На новоселье нас посетили мистер и миссис Грандер. Мои биржевые успехи и твердое стремление к инженерному диплому вселили в них уверенность, что мальчик, наконец-то, взялся за ум и двинулся по правильному пути.
Я представил им Осю как своего сотрудника, отец отнесся беспристрастно, а вот мама…
— Джозеф, то есть Иосиф… Он что, еврей? — похоже, происхождение Оси восхитило ее значительно меньше, чем способность изъясняться на русском.
— Осип из Одессы, мама, — чуть сместил я акценты, — там все такие, ты же знаешь.
Мама промолчала, только скептически приподняла брови,
Отец прошел по всему дому, оценил двери (сплошные, в отличие от принятых тут с витражными окошками), ставни, спальни, общую комнату, кухню и вообще все на свете.
— Прислугу уже наняли? — только и спросил.
— Пока обойдемся, убраться и приготовить поесть несложно, доллары сейчас не лишние, мы будем делать лабораторию вместо зимнего сада.
— Это на какие деньги?
Я малость опешил:
— Доходы от биржи… от фирмы…
— Нет-нет, прибыль я перевожу на специальный счет, чтобы оплатить следующие годы твоего обучения.

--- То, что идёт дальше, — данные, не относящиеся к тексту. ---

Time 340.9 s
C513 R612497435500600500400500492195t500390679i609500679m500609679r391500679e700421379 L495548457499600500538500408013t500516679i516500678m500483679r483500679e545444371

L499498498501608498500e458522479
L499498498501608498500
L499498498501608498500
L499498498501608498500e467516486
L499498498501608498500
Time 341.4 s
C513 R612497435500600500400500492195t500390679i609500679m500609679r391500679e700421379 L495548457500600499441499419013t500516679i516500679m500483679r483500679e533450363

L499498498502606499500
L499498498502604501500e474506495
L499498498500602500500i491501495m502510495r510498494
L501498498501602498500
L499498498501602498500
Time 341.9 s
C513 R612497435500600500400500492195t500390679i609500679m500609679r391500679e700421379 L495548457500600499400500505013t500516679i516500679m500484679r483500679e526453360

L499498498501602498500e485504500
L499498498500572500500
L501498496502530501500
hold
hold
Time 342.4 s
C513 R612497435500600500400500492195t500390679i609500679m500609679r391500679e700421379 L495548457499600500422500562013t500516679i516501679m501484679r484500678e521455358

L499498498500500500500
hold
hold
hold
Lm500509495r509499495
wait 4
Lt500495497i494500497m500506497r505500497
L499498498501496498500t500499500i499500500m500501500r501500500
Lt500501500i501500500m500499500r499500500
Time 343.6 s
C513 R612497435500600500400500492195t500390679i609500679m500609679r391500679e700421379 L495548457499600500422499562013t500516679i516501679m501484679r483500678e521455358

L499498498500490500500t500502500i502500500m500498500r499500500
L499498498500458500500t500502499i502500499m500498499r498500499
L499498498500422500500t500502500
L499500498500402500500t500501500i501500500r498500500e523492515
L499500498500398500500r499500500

Мать моя женщина, это все планы псу под хвост!
— Но мы заработаем еще!
— Вот и зарабатывайте. А пока на эти глупости нет денег.

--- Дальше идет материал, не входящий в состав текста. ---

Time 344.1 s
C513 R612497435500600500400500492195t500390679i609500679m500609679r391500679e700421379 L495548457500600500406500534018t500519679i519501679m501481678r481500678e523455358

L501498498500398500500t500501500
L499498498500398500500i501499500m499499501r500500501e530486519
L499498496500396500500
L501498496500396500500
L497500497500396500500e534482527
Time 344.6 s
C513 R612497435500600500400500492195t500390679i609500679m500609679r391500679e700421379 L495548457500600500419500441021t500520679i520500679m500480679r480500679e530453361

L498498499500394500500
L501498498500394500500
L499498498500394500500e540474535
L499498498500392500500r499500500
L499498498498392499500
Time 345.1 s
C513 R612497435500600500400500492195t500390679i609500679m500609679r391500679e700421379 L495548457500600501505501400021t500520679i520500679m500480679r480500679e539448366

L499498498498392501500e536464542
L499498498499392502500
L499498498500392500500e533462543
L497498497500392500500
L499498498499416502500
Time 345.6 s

— Это не те деньги, которых у вас нет, — мягко, но вместе с тем непреклонно вступил Ося.
— Знаете ли, молодые люди, не в деньгах счастье, — отрезал отец, — вам учиться надо.
— Согласен, не в деньгах, но хотелось бы убедиться в этом лично, мистер Грандер. Хотите пари?
— Какое, Джозеф?
— Если за месяц мы заработаем на следующий год обучения, то вы не будете переводить прибыль.
Я кивнул, подтверждая участие.
— По рукам.
Чуть позже, я припер Осю к стенке:
— Ты что-то знаешь?
— Ну, там впереди две большие сделки, и мы можем перекредитоваться и показать прибыль.
— Действуй.
Гигантские планы пришлось отложить и пока делать лабораторию «на медные деньги». Мы сильно урезали расходы, выгребли резервы, и даже пригласили студентов-волонтеров помочь. Слух об этом прошел по всему институту и в одно из воскресений возле дома остановился автомобиль, из которого вылез пожилой человек в рабочей одежде. Слегка сдвинув с высокого лба пролетарскую кепку, он расправил жесткие усы, вытащил из багажного отделения ящик с инструментом и через минуту позвонил в нашу дверь:
— Добрый день, это здесь требуется помощь?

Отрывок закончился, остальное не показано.